There had never been a laundry business in Stinkwater until enterprising couple Thapelo and Thandi Tshabalala took a chance and decided to open one in the village two years ago.
The couple came up with the idea after Thandi, who is married to Thapelo, was retrenched from her job at a laundromat in Pretoria.
At the time Thapelo had only part-time work, so they decided to venture into business. In this peri-urban settlement about 55km north of the Pretoria CBD, entrepreneurs trade in various sectors including car repairs, hair salons, shisa nyama, liquor and general stores. But there was a laundry.
Fortunately, Thandi had learnt the tricks of the laundry trade and the couple decided this was their niche. They decided to operate from a new section of the village called RDP – hoping that business would be good, but within three months they were facing disaster as most of the households in the area had their own washing machines.
“We had only three clients during those three months,” says Thapelo. The business still had to pay rent and the salary of the employee they had taken on board when they started operating.
“It was a total failure,” says Thandi. So, they folded the business briefly. When the covid-19 lockdown regulations were eased in mid-2020, the couple decided to try again. This time they found space at a premises located in what is essentially the village’s central business district, so the regular high volumes of human traffic worked to their advantage.
They started gathering clients from among professionals such as teachers who did not have the time to wash their clothes, youth busy with hustling and even from local households. Thandi says there was a lot of scepticism from some initially, after all, there had never been a laundry business in the village.

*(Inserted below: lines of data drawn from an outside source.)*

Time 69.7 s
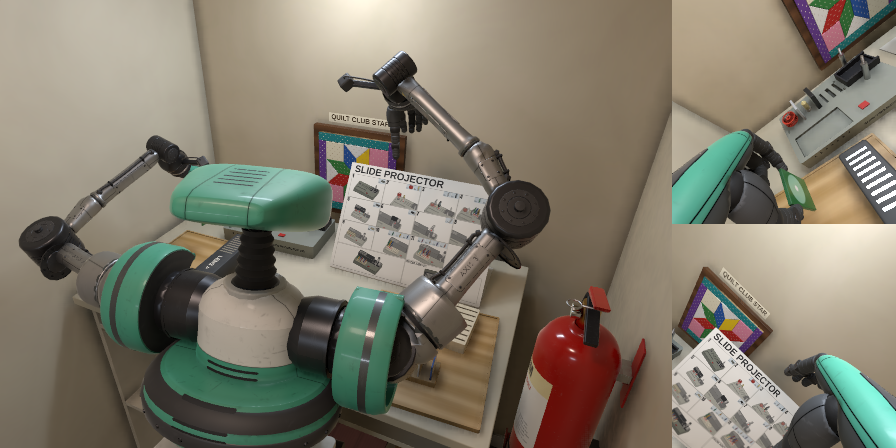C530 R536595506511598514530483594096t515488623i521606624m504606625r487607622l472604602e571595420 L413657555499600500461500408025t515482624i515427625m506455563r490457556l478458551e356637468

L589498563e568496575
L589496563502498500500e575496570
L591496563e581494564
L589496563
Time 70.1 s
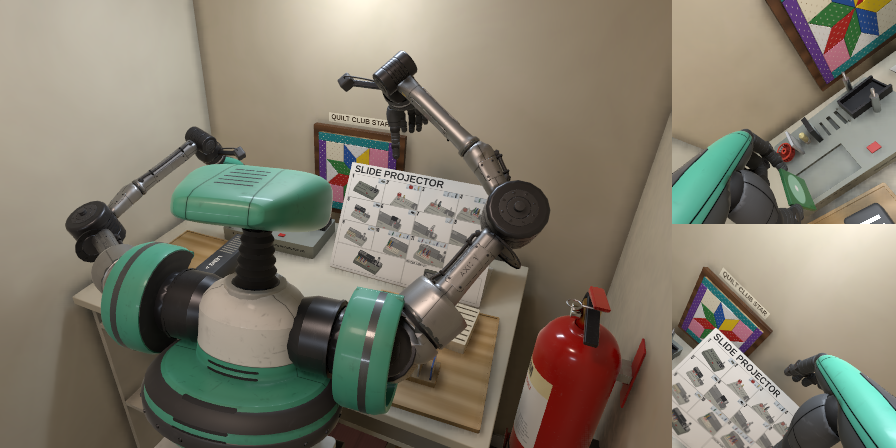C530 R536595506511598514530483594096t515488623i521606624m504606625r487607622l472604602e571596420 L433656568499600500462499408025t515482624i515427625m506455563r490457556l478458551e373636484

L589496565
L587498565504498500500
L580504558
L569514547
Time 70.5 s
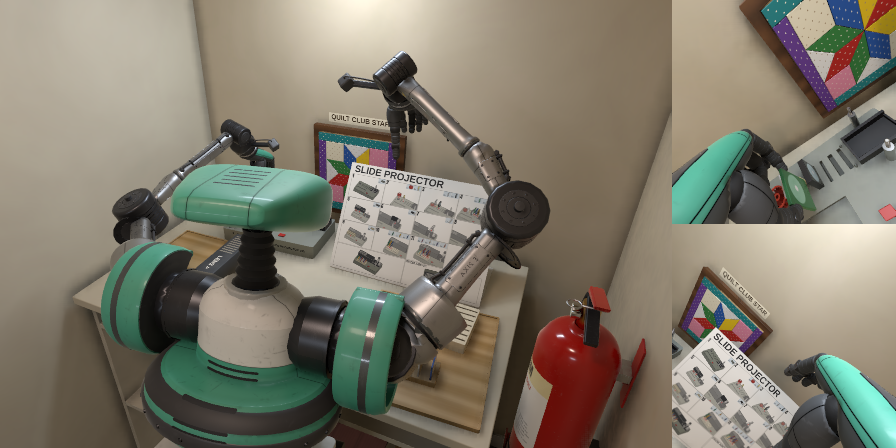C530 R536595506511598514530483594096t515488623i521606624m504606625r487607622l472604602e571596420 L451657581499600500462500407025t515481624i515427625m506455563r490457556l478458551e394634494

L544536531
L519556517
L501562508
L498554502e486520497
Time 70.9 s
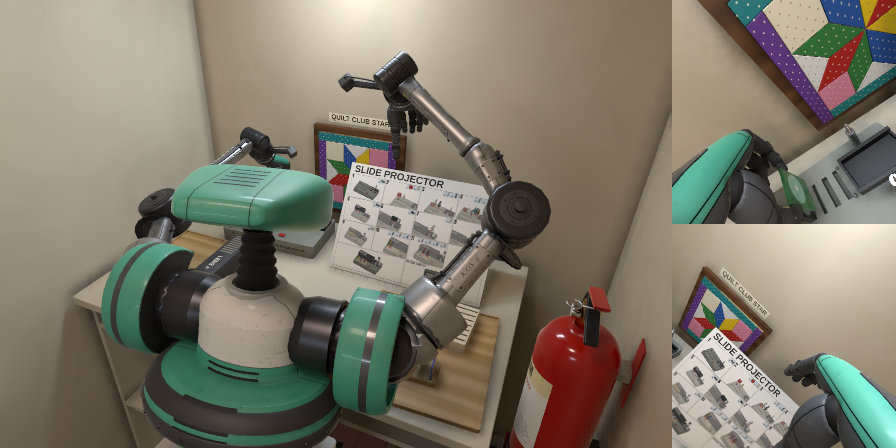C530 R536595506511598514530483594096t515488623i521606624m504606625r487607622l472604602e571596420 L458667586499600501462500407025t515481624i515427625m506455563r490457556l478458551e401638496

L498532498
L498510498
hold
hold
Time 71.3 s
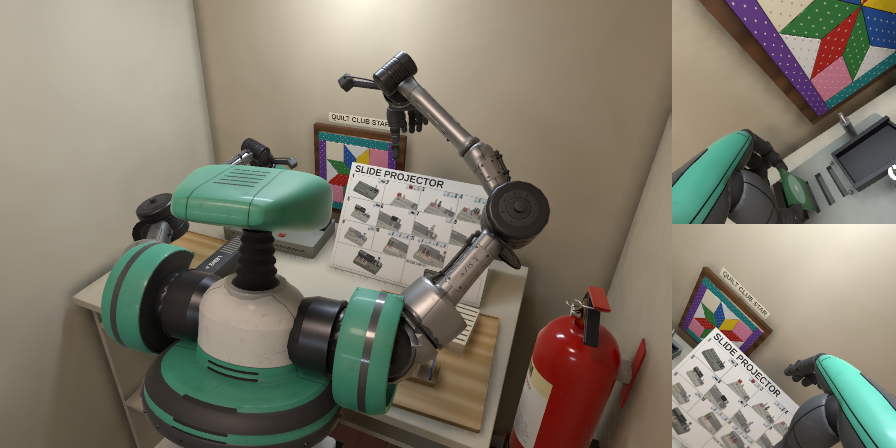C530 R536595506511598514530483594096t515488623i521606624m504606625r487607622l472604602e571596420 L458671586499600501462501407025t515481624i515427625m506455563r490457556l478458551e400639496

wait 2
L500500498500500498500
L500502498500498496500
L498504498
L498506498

But as months went by they saw a steady rise in customers. As demand for their services grew, they created a monthly account for regular clients. While Thandi ran the daily operations at the laundry, Thapelo focused on collecting clothes and blankets from clients who could not travel to the premises, such as pensioners and the disabled. He also started to market the business more systematically.
To step up their business, Thapelo could potentially use the MTN Made For Skhokho, a prepaid plan made specifically for small and informal businesses. The MTN Made For Skhokho bundles include Voice minutes, social and business data from as little as R49. Thapelo could start communicating specials with existing and potential clients on WhatsApp and social media without worrying about the cost of data.
In February last year they moved to a new premises along the main road connecting the village to the townships of Soshanguve in the west and Temba in the east.
They currently employ two people and have about 80 regular clients. But the business is not without challenges. They are sometimes forced to buy water in containers which they transport using their bakkie owing to regular water outages in the area.
The couple plan to expand the business and create more jobs. One of their plans includes contracting unemployed people who have their own cars to act as agents that will go around the neighbouring villages collecting laundry while earning a commission.